The Lander weighed 17 tons yet the astronauts feet seem to have made a bigger dent in the dust. The powerful booster rocket at the base of the Lunar Lander was fired to slow descent to the moons service. Yet it has left no traces of blasting on the dust underneath. It should have created a small crater, yet the booster looks like it's never been fired.
Consider this: the TV footage was hopeless. The world tuned in to watch what looked like two blurred white ghosts throw rocks and dust. Part of the reason for the low quality was that, strangely, NASA provided no direct link up.
By contrast, the still photos were stunning. Yet that's just the problem. The astronauts took thousands of pictures, each one perfectly exposed and sharply focused. Not one was badly composed or even blurred.

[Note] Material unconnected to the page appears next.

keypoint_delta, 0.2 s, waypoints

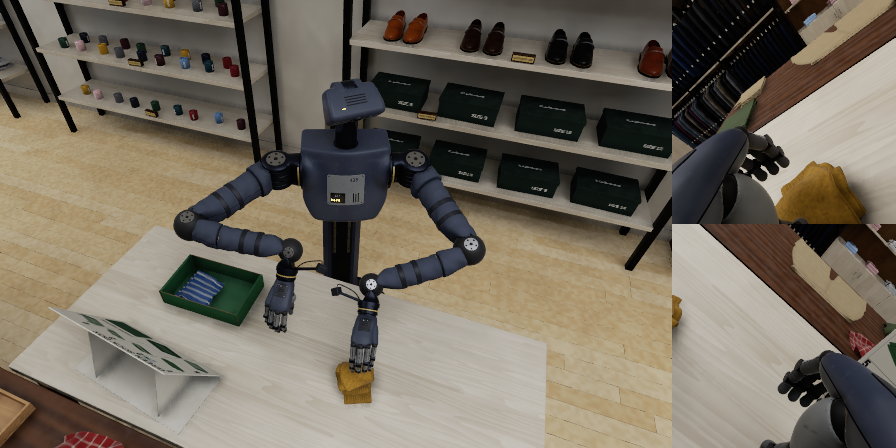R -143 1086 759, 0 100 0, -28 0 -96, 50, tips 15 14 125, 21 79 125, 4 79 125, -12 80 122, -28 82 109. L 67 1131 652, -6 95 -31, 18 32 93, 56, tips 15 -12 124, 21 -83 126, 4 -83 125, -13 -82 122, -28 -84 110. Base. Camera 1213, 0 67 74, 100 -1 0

That's not all: The cameras had no white meters or view ponders. So the astronauts achieved this feat without being able to see what they were doing. There film stock was unaffected by the intense peaks and powerful cosmic radiation on the Moon, conditions that should have made it useless. They managed to adjust their cameras, change film and swap filters in pressurized suits. It should have been almost impossible with the gloves on their fingers.
The American flag and the words "United States" are always Brightly lit, even when everything around is in shadow. Not one still picture matches the film footage, yet NASA claims both were shot at the same time.

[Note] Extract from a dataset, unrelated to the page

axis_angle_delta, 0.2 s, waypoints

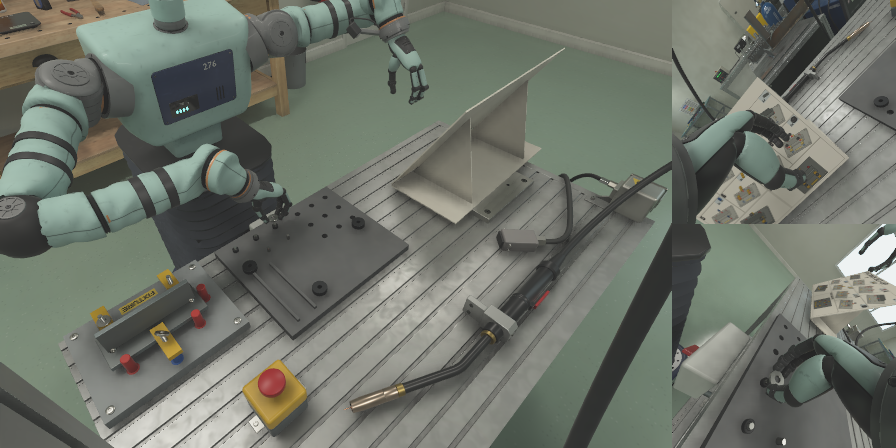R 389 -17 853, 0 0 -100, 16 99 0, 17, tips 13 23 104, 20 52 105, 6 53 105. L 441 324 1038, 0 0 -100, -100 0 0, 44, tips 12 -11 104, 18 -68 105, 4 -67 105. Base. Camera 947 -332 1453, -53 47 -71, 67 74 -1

The questions don't stop there. Outer space is awash with deadly radiation that emanates from solar flares firing out from the sun. Standard astronauts orbiting earth in near space, like those who recently fixed the Hubble telescope, are protected by the earth's Van Allen belt. But the Moon is to 240,000 miles distant, way outside this safe band. And, during the Apollo flights, astronomical data shows there were no less than 1,485 such flares.
Theoretically, shielding at least two meters thick would be needed. Yet the walls of the Lunar Landers which took astronauts from the spaceship to the moons surface were, said NASA, about the thickness of heavy duty aluminum foil.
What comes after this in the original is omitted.